TREATMENT OF THE MONTREAL FIRE BRIGADE.
WHAT we are about to place before our readers is not in the especial interest of either fire insurance or the companies, but simply of common humanity.
Occasionally, even in Montreal, whispers have reached us of cruelly to animals, but the fire on St. James street in this city on Saturday, January 21, 1888, revealed an amount of brutality towards those who protect our lives and property from the devouring Itames which, we venture to say, is seldom displayed even by a savage despot, and certainly never in any community laying the slightest claim to civilisation or Christianity.
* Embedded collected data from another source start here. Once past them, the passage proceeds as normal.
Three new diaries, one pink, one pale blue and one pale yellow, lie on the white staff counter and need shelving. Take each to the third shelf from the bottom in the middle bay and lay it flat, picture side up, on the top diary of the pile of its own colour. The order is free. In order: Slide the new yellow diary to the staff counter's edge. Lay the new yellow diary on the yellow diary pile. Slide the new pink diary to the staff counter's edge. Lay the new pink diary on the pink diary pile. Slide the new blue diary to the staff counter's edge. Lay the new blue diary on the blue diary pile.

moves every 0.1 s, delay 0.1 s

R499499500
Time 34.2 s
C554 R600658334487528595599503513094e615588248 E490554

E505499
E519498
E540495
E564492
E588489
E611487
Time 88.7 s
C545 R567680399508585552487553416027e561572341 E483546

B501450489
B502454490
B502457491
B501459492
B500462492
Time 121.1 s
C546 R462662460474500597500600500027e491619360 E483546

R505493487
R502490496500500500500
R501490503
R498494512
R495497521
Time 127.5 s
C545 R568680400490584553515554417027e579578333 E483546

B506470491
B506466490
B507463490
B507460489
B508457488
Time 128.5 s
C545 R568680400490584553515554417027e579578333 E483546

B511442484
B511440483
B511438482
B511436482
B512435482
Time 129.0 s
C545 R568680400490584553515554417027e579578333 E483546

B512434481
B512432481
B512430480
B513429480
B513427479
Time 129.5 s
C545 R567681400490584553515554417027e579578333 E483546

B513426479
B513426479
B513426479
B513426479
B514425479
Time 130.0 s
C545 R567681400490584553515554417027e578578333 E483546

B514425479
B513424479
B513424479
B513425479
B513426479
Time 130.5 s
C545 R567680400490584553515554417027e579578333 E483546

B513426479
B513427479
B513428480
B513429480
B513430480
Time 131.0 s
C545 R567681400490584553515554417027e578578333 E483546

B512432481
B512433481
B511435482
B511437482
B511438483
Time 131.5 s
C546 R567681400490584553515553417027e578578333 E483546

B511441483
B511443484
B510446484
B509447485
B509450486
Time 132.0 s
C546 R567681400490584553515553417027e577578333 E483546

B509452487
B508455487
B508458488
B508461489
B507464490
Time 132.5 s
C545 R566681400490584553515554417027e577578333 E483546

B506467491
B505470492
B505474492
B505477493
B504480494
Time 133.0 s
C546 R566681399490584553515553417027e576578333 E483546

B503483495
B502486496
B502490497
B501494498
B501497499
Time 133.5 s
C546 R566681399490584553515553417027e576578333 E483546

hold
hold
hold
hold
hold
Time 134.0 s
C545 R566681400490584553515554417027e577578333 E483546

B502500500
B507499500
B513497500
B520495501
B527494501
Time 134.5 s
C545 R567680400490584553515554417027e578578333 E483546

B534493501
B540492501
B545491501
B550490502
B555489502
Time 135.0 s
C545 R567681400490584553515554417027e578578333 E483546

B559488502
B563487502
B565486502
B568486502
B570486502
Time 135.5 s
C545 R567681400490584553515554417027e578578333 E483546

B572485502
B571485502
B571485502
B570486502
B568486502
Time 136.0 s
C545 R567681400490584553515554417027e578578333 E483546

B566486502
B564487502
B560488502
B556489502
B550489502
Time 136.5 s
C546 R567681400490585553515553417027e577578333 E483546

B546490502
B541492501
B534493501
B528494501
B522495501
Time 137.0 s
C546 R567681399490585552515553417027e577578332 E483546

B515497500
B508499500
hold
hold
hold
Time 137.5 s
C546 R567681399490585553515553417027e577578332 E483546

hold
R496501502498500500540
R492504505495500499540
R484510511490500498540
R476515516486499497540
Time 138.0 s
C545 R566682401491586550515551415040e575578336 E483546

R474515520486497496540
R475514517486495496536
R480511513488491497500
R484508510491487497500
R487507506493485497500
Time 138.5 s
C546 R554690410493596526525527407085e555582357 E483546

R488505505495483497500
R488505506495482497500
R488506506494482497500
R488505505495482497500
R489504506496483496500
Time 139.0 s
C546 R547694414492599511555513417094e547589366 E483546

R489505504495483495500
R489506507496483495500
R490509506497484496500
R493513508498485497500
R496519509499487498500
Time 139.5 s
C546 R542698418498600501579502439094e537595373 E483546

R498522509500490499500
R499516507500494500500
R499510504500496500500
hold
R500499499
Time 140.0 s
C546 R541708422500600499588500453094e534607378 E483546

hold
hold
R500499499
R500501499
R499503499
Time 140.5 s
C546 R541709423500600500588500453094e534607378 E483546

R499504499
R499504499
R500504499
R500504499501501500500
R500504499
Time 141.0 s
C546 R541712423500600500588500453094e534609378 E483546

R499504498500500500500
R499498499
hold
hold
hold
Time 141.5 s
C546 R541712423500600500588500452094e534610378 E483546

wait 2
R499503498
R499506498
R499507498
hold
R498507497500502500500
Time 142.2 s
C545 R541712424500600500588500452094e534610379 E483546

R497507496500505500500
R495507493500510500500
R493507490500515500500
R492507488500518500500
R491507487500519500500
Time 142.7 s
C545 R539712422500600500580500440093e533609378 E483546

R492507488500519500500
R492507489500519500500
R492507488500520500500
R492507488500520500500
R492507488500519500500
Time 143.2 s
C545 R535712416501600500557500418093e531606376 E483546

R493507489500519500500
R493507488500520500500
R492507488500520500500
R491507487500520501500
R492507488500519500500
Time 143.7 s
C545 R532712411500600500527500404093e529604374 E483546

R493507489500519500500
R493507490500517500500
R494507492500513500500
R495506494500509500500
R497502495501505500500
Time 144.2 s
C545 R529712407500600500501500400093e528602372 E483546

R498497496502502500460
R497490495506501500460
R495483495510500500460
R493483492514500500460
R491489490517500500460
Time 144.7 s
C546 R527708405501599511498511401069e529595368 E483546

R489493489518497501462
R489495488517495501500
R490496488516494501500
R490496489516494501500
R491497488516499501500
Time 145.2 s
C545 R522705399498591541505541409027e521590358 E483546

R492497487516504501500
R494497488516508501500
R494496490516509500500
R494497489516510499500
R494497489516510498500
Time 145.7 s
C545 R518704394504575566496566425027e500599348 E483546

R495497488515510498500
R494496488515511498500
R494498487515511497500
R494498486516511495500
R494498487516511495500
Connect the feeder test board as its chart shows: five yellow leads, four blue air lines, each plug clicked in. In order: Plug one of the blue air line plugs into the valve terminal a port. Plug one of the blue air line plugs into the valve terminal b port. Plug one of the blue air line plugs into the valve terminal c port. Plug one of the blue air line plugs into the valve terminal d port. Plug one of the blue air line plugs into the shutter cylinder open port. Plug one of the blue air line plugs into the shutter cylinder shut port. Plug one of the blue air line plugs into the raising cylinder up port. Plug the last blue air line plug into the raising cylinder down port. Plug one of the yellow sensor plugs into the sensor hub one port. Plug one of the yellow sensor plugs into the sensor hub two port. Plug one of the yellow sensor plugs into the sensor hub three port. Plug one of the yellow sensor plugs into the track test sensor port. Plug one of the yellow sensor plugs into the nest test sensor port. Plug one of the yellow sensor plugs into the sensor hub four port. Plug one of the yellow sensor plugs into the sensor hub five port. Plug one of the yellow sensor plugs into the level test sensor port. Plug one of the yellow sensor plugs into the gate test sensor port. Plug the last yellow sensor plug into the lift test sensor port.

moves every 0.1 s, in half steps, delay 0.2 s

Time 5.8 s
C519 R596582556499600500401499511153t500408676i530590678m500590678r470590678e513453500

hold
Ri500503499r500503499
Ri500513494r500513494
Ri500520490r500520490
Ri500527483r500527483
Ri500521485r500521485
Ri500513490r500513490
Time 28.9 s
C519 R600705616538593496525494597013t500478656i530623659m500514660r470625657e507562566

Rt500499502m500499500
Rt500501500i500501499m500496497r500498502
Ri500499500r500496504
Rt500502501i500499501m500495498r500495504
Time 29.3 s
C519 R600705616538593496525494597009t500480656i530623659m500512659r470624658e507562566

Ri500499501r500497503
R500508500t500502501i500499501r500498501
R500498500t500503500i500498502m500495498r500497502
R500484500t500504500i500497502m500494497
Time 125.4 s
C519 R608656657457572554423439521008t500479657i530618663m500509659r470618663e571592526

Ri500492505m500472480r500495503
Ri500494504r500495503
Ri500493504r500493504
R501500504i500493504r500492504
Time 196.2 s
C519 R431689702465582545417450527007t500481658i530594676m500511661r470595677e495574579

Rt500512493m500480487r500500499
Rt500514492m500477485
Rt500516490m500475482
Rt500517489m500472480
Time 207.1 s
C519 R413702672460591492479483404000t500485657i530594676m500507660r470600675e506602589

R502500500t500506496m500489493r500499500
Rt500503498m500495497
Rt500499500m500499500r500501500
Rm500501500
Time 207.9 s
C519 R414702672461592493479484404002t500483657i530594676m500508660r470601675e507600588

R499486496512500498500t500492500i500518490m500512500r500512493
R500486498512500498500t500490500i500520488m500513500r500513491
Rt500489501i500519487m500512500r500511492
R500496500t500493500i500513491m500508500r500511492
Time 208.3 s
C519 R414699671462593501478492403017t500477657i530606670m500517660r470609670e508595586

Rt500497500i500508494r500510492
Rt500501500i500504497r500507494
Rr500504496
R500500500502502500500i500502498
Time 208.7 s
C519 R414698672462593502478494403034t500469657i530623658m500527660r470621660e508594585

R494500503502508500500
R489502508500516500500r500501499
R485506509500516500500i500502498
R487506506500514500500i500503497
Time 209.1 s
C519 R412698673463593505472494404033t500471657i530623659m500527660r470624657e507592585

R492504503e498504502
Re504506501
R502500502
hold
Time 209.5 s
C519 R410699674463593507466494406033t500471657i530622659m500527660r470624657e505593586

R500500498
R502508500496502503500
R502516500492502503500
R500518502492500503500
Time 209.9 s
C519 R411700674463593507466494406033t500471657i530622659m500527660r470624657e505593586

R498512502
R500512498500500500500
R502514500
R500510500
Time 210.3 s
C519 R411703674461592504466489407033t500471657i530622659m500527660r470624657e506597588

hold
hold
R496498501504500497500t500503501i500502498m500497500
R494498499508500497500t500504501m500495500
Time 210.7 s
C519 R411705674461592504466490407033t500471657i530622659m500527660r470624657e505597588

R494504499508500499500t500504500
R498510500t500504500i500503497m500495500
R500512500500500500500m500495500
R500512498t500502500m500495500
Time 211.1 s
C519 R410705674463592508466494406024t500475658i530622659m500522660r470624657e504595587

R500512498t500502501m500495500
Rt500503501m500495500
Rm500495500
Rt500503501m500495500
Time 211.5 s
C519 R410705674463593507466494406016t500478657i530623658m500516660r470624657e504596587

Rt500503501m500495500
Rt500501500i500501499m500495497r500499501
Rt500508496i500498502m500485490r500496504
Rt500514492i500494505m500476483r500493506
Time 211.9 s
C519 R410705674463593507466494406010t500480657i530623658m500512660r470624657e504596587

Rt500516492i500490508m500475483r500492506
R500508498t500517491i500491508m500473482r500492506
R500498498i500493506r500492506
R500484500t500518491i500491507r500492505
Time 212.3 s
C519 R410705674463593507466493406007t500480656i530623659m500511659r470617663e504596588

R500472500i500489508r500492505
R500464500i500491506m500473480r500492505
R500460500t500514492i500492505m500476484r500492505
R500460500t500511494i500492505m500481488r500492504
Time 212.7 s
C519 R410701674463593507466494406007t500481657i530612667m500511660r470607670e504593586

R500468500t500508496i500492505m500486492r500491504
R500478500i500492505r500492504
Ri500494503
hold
Letting alone that grand doctrine of " Do unto others as you would that they should do unto you,” our city fathers have shown themselves utterly devoid of that “ One touch of nature which makes the whole world akin,” when we consider that those who have charge of the city finances, rather than risk their positions as aldermen by insisting upon sufficient taxation to provide a needed number of firemen, with the equipment and commisariat department necessary for the requirements of Montreal and the climate we are subject to, prefer to curry favor with the electors by niggardly parsimony, which renders almost the entire brigade unfit for service for several hours, and leaves a city of 200,000 inhabitants totally unprotected against the ravages of fire, save for borrowed assistance afforded by the brigades of one or more private corporations.